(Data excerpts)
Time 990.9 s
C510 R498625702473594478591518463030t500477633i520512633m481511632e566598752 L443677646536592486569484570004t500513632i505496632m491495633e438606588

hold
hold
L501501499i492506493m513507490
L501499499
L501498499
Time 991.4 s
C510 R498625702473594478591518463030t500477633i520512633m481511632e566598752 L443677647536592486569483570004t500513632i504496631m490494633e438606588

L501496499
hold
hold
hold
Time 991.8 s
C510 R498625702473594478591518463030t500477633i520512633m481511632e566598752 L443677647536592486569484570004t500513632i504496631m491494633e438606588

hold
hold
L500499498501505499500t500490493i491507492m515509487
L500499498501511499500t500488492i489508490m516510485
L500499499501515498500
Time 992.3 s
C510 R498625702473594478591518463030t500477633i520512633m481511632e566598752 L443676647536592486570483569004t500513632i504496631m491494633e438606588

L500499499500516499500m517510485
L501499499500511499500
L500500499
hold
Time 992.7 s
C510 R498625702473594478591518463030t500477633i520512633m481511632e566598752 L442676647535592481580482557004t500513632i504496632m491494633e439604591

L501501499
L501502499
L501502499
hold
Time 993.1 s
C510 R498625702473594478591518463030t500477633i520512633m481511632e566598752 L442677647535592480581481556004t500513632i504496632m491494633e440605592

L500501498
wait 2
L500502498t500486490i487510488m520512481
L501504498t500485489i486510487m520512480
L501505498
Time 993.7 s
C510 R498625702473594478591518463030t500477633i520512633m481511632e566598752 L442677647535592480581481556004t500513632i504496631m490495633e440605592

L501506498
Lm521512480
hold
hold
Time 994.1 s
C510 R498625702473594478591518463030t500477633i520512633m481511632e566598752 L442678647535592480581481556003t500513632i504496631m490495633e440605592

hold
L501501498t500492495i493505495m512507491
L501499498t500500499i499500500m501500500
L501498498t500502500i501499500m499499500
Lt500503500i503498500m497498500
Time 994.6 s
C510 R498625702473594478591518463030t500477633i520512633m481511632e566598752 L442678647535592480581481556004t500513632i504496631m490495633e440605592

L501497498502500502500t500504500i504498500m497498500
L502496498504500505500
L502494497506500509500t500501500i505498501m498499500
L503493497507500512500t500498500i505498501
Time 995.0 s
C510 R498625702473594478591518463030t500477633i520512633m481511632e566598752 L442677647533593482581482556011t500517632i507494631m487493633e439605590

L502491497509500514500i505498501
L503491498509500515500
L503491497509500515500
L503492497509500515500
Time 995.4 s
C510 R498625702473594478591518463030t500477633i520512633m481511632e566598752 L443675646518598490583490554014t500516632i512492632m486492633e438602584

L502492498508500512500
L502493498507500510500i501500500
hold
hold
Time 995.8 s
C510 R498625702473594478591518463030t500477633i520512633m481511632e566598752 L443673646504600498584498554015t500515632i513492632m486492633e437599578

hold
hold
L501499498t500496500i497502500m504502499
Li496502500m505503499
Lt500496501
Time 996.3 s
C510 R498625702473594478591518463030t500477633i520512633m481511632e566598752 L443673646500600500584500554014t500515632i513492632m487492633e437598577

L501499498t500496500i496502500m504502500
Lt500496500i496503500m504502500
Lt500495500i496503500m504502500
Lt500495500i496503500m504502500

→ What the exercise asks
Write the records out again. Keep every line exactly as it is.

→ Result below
Time 990.9 s
C510 R498625702473594478591518463030t500477633i520512633m481511632e566598752 L443677646536592486569484570004t500513632i505496632m491495633e438606588

hold
hold
L501501499i492506493m513507490
L501499499
L501498499
Time 991.4 s
C510 R498625702473594478591518463030t500477633i520512633m481511632e566598752 L443677647536592486569483570004t500513632i504496631m490494633e438606588

L501496499
hold
hold
hold
Time 991.8 s
C510 R498625702473594478591518463030t500477633i520512633m481511632e566598752 L443677647536592486569484570004t500513632i504496631m491494633e438606588

hold
hold
L500499498501505499500t500490493i491507492m515509487
L500499498501511499500t500488492i489508490m516510485
L500499499501515498500
Time 992.3 s
C510 R498625702473594478591518463030t500477633i520512633m481511632e566598752 L443676647536592486570483569004t500513632i504496631m491494633e438606588

L500499499500516499500m517510485
L501499499500511499500
L500500499
hold
Time 992.7 s
C510 R498625702473594478591518463030t500477633i520512633m481511632e566598752 L442676647535592481580482557004t500513632i504496632m491494633e439604591

L501501499
L501502499
L501502499
hold
Time 993.1 s
C510 R498625702473594478591518463030t500477633i520512633m481511632e566598752 L442677647535592480581481556004t500513632i504496632m491494633e440605592

L500501498
wait 2
L500502498t500486490i487510488m520512481
L501504498t500485489i486510487m520512480
L501505498
Time 993.7 s
C510 R498625702473594478591518463030t500477633i520512633m481511632e566598752 L442677647535592480581481556004t500513632i504496631m490495633e440605592

L501506498
Lm521512480
hold
hold
Time 994.1 s
C510 R498625702473594478591518463030t500477633i520512633m481511632e566598752 L442678647535592480581481556003t500513632i504496631m490495633e440605592

hold
L501501498t500492495i493505495m512507491
L501499498t500500499i499500500m501500500
L501498498t500502500i501499500m499499500
Lt500503500i503498500m497498500
Time 994.6 s
C510 R498625702473594478591518463030t500477633i520512633m481511632e566598752 L442678647535592480581481556004t500513632i504496631m490495633e440605592

L501497498502500502500t500504500i504498500m497498500
L502496498504500505500
L502494497506500509500t500501500i505498501m498499500
L503493497507500512500t500498500i505498501
Time 995.0 s
C510 R498625702473594478591518463030t500477633i520512633m481511632e566598752 L442677647533593482581482556011t500517632i507494631m487493633e439605590

L502491497509500514500i505498501
L503491498509500515500
L503491497509500515500
L503492497509500515500
Time 995.4 s
C510 R498625702473594478591518463030t500477633i520512633m481511632e566598752 L443675646518598490583490554014t500516632i512492632m486492633e438602584

L502492498508500512500
L502493498507500510500i501500500
hold
hold
Time 995.8 s
C510 R498625702473594478591518463030t500477633i520512633m481511632e566598752 L443673646504600498584498554015t500515632i513492632m486492633e437599578

hold
hold
L501499498t500496500i497502500m504502499
Li496502500m505503499
Lt500496501
Time 996.3 s
C510 R498625702473594478591518463030t500477633i520512633m481511632e566598752 L443673646500600500584500554014t500515632i513492632m487492633e437598577

L501499498t500496500i496502500m504502500
Lt500496500i496503500m504502500
Lt500495500i496503500m504502500
Lt500495500i496503500m504502500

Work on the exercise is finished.